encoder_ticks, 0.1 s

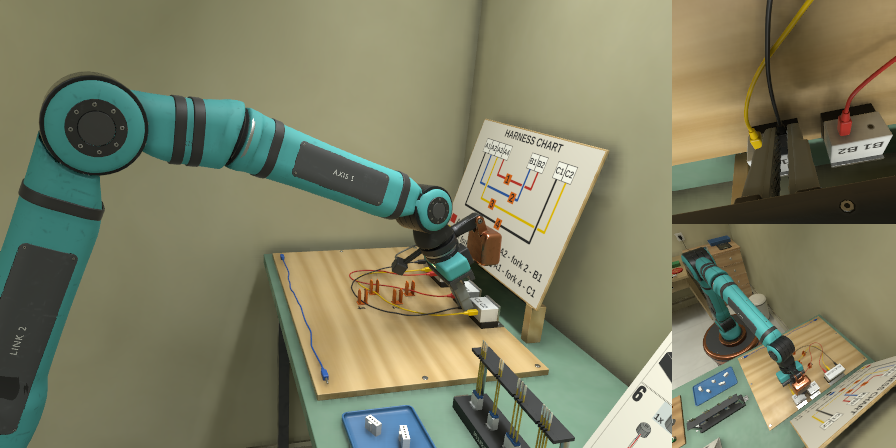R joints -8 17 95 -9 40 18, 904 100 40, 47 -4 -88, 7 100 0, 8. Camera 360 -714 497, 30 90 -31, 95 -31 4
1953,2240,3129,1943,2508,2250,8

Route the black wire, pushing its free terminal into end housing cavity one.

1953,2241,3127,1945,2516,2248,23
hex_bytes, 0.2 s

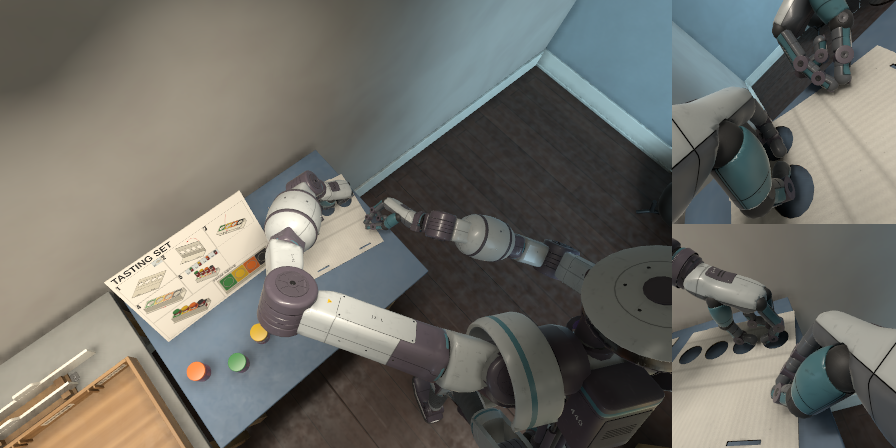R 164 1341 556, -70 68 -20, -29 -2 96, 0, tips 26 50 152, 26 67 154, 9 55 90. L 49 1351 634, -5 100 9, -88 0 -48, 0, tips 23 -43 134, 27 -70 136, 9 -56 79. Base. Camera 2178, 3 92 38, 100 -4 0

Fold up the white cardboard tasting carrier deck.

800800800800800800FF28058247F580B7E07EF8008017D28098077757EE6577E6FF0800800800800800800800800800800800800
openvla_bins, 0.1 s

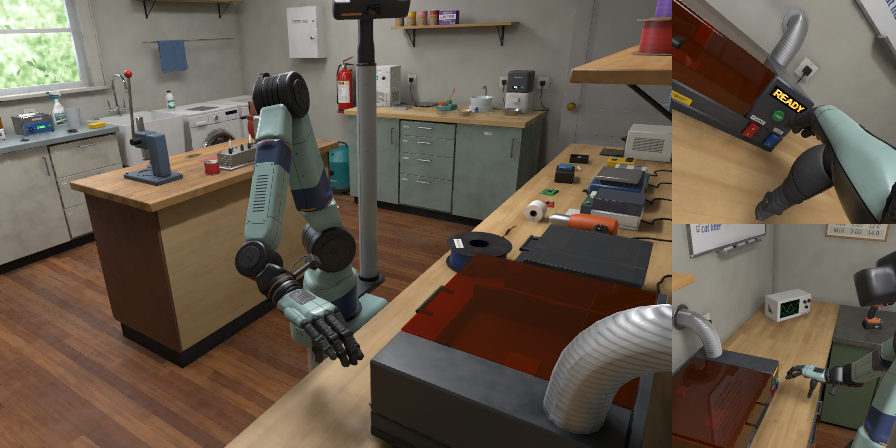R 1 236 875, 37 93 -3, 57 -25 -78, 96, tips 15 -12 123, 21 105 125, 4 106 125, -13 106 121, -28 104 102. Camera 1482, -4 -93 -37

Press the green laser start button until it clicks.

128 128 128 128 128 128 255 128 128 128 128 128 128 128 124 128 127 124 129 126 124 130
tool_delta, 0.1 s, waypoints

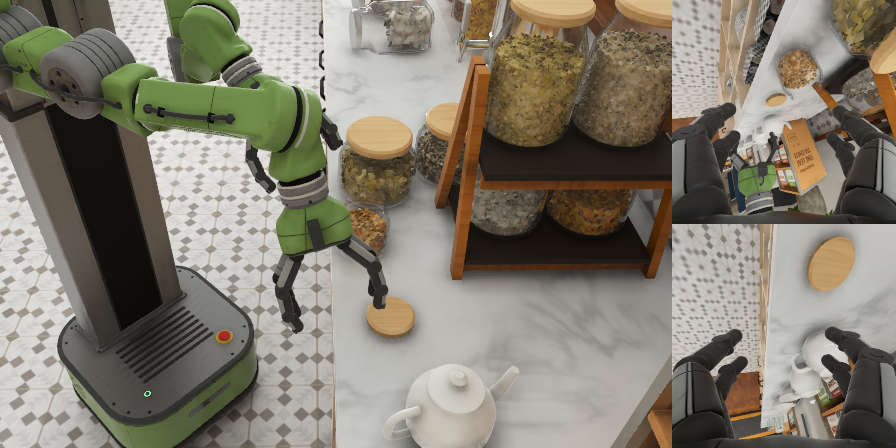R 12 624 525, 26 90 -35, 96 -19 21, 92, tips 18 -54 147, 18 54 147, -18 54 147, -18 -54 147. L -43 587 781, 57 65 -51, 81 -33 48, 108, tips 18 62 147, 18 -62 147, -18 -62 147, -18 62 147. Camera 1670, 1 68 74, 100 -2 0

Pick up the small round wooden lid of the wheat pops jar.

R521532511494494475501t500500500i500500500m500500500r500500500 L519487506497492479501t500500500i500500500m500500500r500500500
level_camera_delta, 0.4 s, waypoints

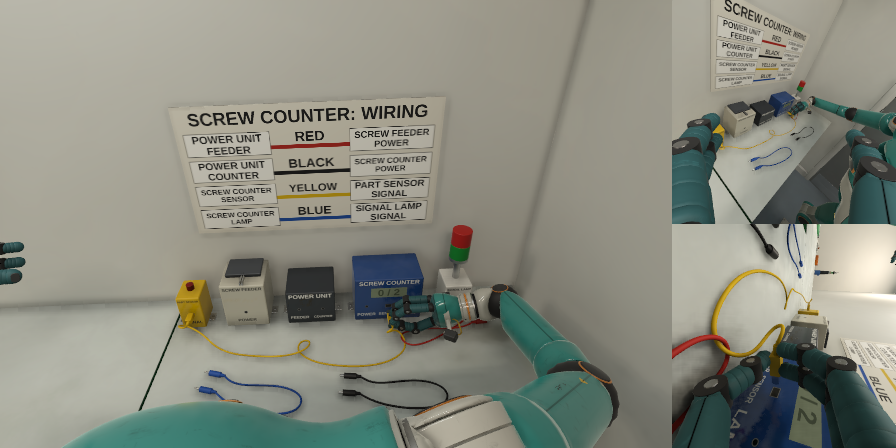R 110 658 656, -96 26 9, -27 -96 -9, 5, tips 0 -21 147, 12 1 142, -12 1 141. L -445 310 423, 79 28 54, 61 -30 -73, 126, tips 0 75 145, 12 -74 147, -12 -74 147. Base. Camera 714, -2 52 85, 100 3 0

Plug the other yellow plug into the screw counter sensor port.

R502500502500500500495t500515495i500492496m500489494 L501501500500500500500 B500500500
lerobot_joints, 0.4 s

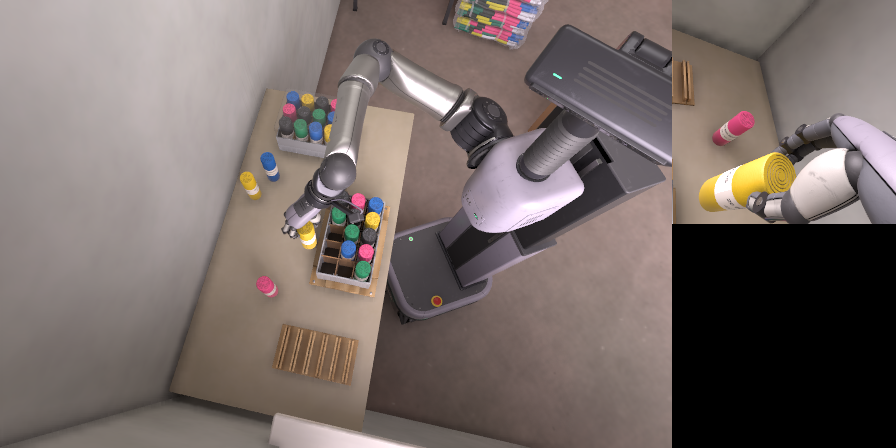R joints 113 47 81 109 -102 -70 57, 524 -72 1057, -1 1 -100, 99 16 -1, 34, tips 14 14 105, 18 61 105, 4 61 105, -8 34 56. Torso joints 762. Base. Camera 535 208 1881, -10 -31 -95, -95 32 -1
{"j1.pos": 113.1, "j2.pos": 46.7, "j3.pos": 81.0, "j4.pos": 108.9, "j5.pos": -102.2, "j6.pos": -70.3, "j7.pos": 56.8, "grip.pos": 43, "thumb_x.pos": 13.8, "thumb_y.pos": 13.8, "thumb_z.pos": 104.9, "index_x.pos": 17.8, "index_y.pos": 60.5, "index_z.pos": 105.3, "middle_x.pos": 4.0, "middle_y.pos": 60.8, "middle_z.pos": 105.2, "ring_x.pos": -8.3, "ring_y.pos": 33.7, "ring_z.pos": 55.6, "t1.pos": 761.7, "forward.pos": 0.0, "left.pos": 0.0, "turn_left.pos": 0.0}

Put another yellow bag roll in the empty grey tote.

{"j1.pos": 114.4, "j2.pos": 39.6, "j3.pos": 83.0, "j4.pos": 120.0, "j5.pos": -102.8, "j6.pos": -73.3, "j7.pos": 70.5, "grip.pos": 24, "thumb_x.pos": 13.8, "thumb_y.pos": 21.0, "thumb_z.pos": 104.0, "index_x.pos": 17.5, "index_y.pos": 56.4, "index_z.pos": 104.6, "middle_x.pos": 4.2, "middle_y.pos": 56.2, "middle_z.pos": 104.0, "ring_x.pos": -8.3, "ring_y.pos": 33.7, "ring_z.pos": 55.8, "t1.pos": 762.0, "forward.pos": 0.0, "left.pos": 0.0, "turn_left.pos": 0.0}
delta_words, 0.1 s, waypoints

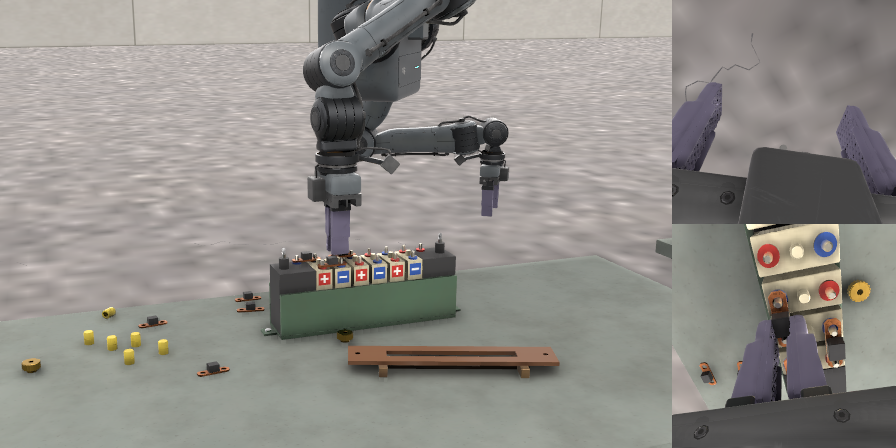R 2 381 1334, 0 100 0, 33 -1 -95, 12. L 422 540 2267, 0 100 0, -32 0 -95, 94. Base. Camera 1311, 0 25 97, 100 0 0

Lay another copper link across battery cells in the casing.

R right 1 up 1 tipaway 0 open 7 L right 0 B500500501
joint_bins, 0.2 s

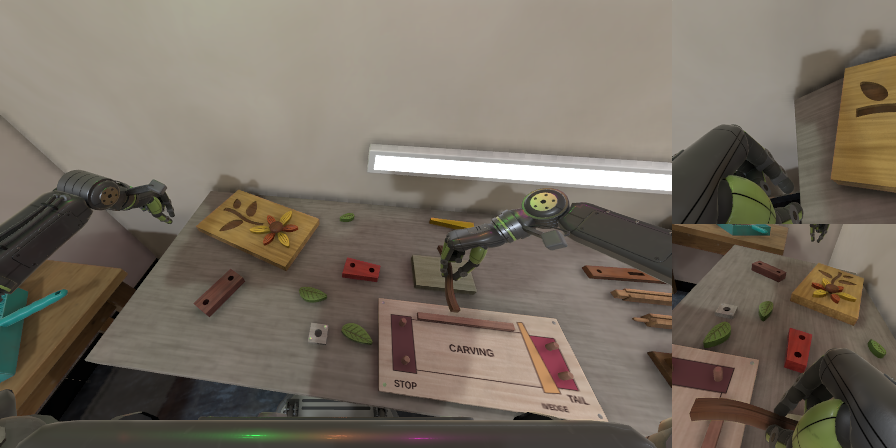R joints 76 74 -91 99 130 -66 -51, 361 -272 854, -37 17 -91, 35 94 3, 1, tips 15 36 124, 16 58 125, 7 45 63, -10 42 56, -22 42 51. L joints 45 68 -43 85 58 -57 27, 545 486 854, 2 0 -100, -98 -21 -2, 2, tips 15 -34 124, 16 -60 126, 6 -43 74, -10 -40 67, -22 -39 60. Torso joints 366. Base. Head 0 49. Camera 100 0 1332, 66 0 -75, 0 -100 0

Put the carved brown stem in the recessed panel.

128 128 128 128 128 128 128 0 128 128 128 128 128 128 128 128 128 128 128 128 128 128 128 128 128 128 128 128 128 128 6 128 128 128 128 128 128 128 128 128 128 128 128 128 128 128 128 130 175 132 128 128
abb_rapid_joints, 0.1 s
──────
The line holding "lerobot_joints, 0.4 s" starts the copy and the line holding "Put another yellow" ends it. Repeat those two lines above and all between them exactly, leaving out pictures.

lerobot_joints, 0.4 s

R joints 113 47 81 109 -102 -70 57, 524 -72 1057, -1 1 -100, 99 16 -1, 34, tips 14 14 105, 18 61 105, 4 61 105, -8 34 56. Torso joints 762. Base. Camera 535 208 1881, -10 -31 -95, -95 32 -1
{"j1.pos": 113.1, "j2.pos": 46.7, "j3.pos": 81.0, "j4.pos": 108.9, "j5.pos": -102.2, "j6.pos": -70.3, "j7.pos": 56.8, "grip.pos": 43, "thumb_x.pos": 13.8, "thumb_y.pos": 13.8, "thumb_z.pos": 104.9, "index_x.pos": 17.8, "index_y.pos": 60.5, "index_z.pos": 105.3, "middle_x.pos": 4.0, "middle_y.pos": 60.8, "middle_z.pos": 105.2, "ring_x.pos": -8.3, "ring_y.pos": 33.7, "ring_z.pos": 55.6, "t1.pos": 761.7, "forward.pos": 0.0, "left.pos": 0.0, "turn_left.pos": 0.0}

Put another yellow bag roll in the empty grey tote.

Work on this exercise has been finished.